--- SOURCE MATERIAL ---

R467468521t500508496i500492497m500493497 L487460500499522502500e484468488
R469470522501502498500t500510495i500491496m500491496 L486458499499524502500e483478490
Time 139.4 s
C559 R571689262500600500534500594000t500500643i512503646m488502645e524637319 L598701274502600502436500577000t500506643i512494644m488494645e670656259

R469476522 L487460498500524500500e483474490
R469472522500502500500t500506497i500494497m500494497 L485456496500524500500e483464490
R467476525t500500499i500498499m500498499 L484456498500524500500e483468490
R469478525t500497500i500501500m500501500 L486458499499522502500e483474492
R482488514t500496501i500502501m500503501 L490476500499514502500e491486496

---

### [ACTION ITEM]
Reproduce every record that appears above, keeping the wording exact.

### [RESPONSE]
R467468521t500508496i500492497m500493497 L487460500499522502500e484468488
R469470522501502498500t500510495i500491496m500491496 L486458499499524502500e483478490
Time 139.4 s
C559 R571689262500600500534500594000t500500643i512503646m488502645e524637319 L598701274502600502436500577000t500506643i512494644m488494645e670656259

R469476522 L487460498500524500500e483474490
R469472522500502500500t500506497i500494497m500494497 L485456496500524500500e483464490
R467476525t500500499i500498499m500498499 L484456498500524500500e483468490
R469478525t500497500i500501500m500501500 L486458499499522502500e483474492
R482488514t500496501i500502501m500503501 L490476500499514502500e491486496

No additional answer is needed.